National Security Council Chief to Lead Thailand in Deep South Peace Talks
2019.09.26
Pattani, Thailand and Bangkok
Thailand’s National Security Council chief said Thursday he would take over next month as head of the Thai negotiating team in peace talks with southern rebels, replacing his predecessor who was appointed only a year ago.
Gen. Wanlop Rugsanaoh, the outgoing NSC director-general, told reporters that Udomchai Thammasarorat had resigned as the top negotiator to assume his role as a senator.
“Prime Minister Prayuth Chan-o-cha has appointed me to be new the peace-talks delegation chief in place of Gen. Udomchai Thammasarorat,” Wanlop said.
BenarNews could not immediately get a reaction from Udomchai, a former army general who led Bangkok’s delegation in Malaysia-brokered talks with separatist insurgent groups from the Thai Deep South, starting in October 2018.
A low-ranking insurgent operative in Pattani said the change in the leadership of the Thai negotiating team would have no impact on the peace process unless the rebel groups fulfilled their goal of “Merdeka,” a Malay word for independence.
“I personally think no matter who becomes the chief of peace talks, it won’t make any difference if we can’t achieve Merdeka,” the insurgent who identified himself as Fadueri told BenarNews.
He claimed he was a member of Barisan Nasional Revolusi (the National Revolutionary Front, or BRN), the largest among insurgent groups in Thailand’s mainly Malay-speaking and Muslim southern border region.
“The (Thai) government set up the peace-talks panel on a lark and played, so we also play our game,” he said.
NSC chief’s background
Wanlop, an ex-director of the Ministry of Defense’s Office of Policy and Planning, has extensive experience dealing with top-level security officials from the United States and other countries.
The Thai cabinet endorsed Wanlop’s nomination as secretary-general of the National Security Council in August 2017. During a cabinet meeting at the time, Prayuth described Wanlop as “well-grounded in security and defense.”
Wanlop served as an artillery platoon leader in the 3rd Army during the 1980s and 1990s.
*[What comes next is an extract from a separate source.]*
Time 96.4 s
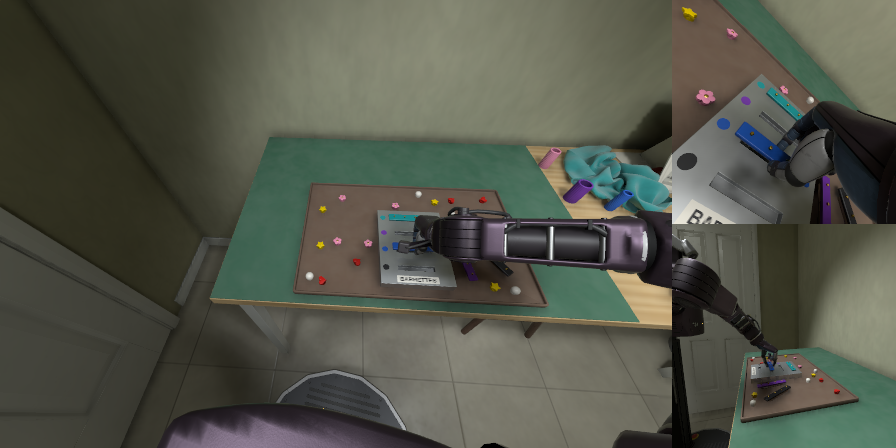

Years later, he became a policy planner under the Defense Ministry and also served as a mission coordinator for the U.N. Transitional Authority’s peacekeeping operation in Cambodia, officials said.
Thailand’s Deep South includes Pattani, Narathiwat and Yala provinces, as well as four districts in Songkhla province. A separatist insurgency waged by the BRN and other armed groups has killed almost 7,000 people since it reignited in early 2004, according to rights groups that monitor the region.
Since 2015, Thailand under a military government led by Prayuth has engaged with MARA Patani, a panel of negotiators representing southern rebel groups and factions, in Kuala Lumpur facilitated talks aimed at ending the conflict. The talks have stalled and yielded no breakthrough.
The negotiations were dogged by allegations that hardcore BRN leaders commanding fighters in the field were not participating in the talks and did not support the effort.
In an interview with BenarNews in July this year, Sukree Hari, who headed a rebel delegation at peace talks with the Thai government from 2015 until May 2019, slammed the government over the negotiations.
“The Thai government is not sincere about resolving the conflict … The negotiations held thus far were a tactic for wasting Malay Patani people’s time,” Sukree said, referring to the southernmost provinces and the ethnic Malay Muslim majority who lives there.
Prayuth began his term as an elected prime minister this past June after a parliamentary majority picked him to lead the new government in the wake of a general election held in March – the first polls staged in Thailand’s since Prayuth, a former army chief of staff, led a military coup that toppled a civilian-led government in May 2014.